This research was conducted with restricted access to Bureau of Labor Statistics (BLS) data.  The views expressed here do not necessarily reflect the views of the BLS.

The transition to adulthood can be particularly challenging for youth growing up in distressed neighborhoods.  Using the National Longitudinal Survey of Youth 1997, this fact sheet compares the adolescent risk behaviors and young adult outcomes of youth from distressed neighborhoods with those of youth from non-distressed neighborhoods.[1] All differences discussed below are significant at the 95 percent confidence level or above.

  • Youth from distressed neighborhoods do not engage in more risk behaviors during adolescence than youth from non-distressed neighborhoods (3.0 and 3.3 mean cumulative risks for youth from distressed and non-distressed neighborhoods, respectively).[2] Specifically, youth from distressed neighborhoods have lower rates of participation in criminal activities such as selling illegal drugs and destroying property than youth from non-distressed neighborhoods; however, youth from distressed neighborhoods are more likely to have sex by age 16 (67 percent versus 50 percent) and to have been a member of a gang (15 percent versus 8 percent).
  • Ten percent of youth from distressed neighborhoods have sex before age 13, compared with 3 percent of youth from non-distressed neighborhoods. One in ten (11 percent) young women from distressed neighborhoods have given birth by age 18, compared with 3 percent of young women from non-distressed neighborhoods.
  • Twice as many youth from distressed neighborhoods (32 percent) do not earn a high school diploma as youth from non-distressed neighborhoods (15 percent).[3]  Only 12 percent of youth from distressed neighborhoods obtain a degree from a four-year college, compared with 27 percent of youth from non-distressed neighborhoods.
  • About one in three (35 percent) youth from distressed neighborhoods are consistently-connected to work or school between the ages of 18 and 24, compared with nearly two in three (62 percent) youth from non-distressed neighborhoods.[4]
  • Sixty-five percent of youth from distressed neighborhoods are employed on their 24th birthday, compared with 78 percent of youth from non-distressed neighborhoods.
  • The earnings of youth from distressed neighborhoods are 22 percent lower at age 23 than the earnings of their peers in non-distressed neighborhoods ($17,891 and $22,805, respectively).[5]
  • Seventy-eight percent of youth in distressed neighborhoods are from low-income families.[6] Even among youth from low-income families, those in distressed neighborhoods are less likely to be consistently-connected to school or work than those in non-distressed neighborhoods (see Figure 1).

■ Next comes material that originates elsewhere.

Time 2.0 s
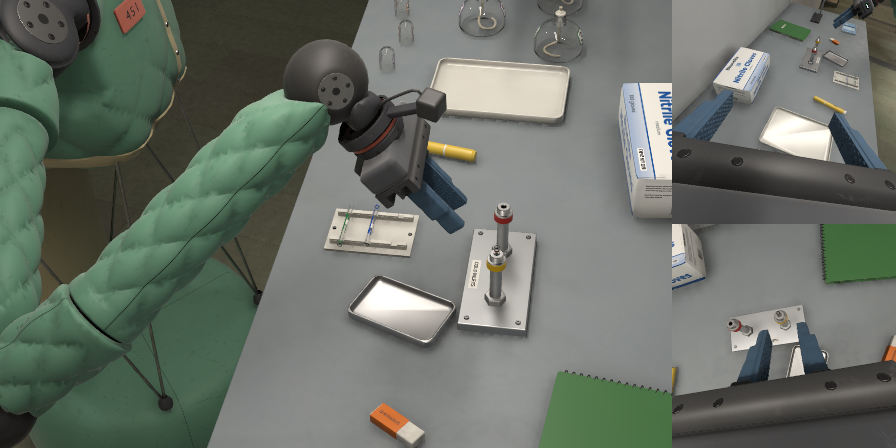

FIGURE 1. Youth Consistently-Connected to School or Work between Ages 18 and 24

Figure 1. Youth Consistently-Connected to School or Work between Ages 18 and 24. See text for explanation and data.

Source: Urban Institute estimates of the National Longitudinal Survey of Youth 1997.Notes:  Sample sizes: low-income youth in distressed neighborhoods, n = 201; non-low-income youth in distressed neighborhoods, n = 49; low-income youth in non-distressed neighborhoods, n = 695; and non-low-income youth in non-distressed neighborhoods, n = 910. Consistently-connected youth are in school or working most of the time between ages 18 and 24. Differences in connectedness between youth from low-income families in each type of neighborhood are significant at the 99% confidence level.

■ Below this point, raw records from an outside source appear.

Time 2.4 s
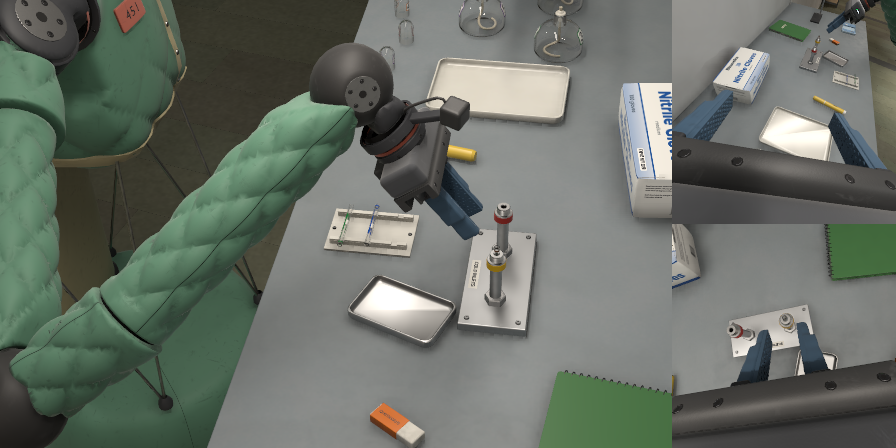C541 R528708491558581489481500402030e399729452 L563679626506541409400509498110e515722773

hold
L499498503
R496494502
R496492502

TABLE 1. Adolescent Risk Behaviors and Young Adult Outcomes of Youth by Neighborhood
  Youth from distressed neighborhoods Youth from non-distressed neighborhoods All youth
  (n = 286) (n = 1,755) (n = 2,041)
Adolescent Risk Behaviors
Cumulative risky behaviors (mean) 3.0 3.3 3.3
   Alcohol by age 13 11% 15% 15%
   Marijuana by age 16 26%* 36% 35%
   Used other drugs 19%* 28% 27%
   Sex by age 16 67%* 50% 51%
   Attack someone/get into a fight 31% 28% 28%
   Member of a gang 15%* 8% 9%
   Sell drugs 12%* 20% 19%
   Destroy property 27%* 37% 36%
   Steal something worth less than $50 30%* 47% 46%
   Steal something worth more than $50 11% 15% 15%
   Other property crime 14% 14% 14%
   Carry a gun 18% 16% 16%
   Ever run away 22% 17% 18%
Other Sexual activity
   Sex by age 13 10%* 3% 4%
   Birth by age 18 (among female youth) 11%* 3% 4%
Highest Degree Completed by Age 23-24
   None 32%* 15% 17%
   High school diploma 51% 51% 51%
   Associate's degree 5% 6% 6%
   Four-year college degree or higher 12%* 27% 26%
Median Annual Earnings (among Earners)
   Age 18 $9,066 $10,281 $10,139
   Age 19 $11,224 $12,743 $12,637
   Age 20 $12,214* $14,034 $13,876
   Age 21 $13,348* $17,743 $17,384
   Age 22 $16,675* $21,766 $21,430
   Age 23 $17,891* $22,805 $22,411
Employment
   Employed on 24th birthday 65%* 78% 77%
Connectedness to School or Work between Ages 18 and 24
   Consistently-connected 35%* 62% 60%
   Initially-connected 22%* 14% 15%
   Later-connected 21%* 15% 15%
   Never-connected 22%* 9% 10%
Charged with a Crime
   Charged with any adult crime by age 24 17% 17% 17%
Source: Urban Institute estimates of the National Longitudinal Survey of Youth 1997.Notes: Some youth who did not complete high school may have earned a General Equivalency Diploma. Median earnings exclude youth who did not work and therefore had zero earnings. The cumulative risk behavior score is based on the 13 risk behaviors listed beneath it. Adolescent risk behaviors are measured up to age 18, except where otherwise noted.  Never-connected youth may make extremely short connections to school or the labor market. * Estimates are statistically different at the 95% confidence level or above.

Endnotes

[1] Distressed neighborhoods are defined as census tracts in which 30 percent or more of the households are at or below the federal poverty level.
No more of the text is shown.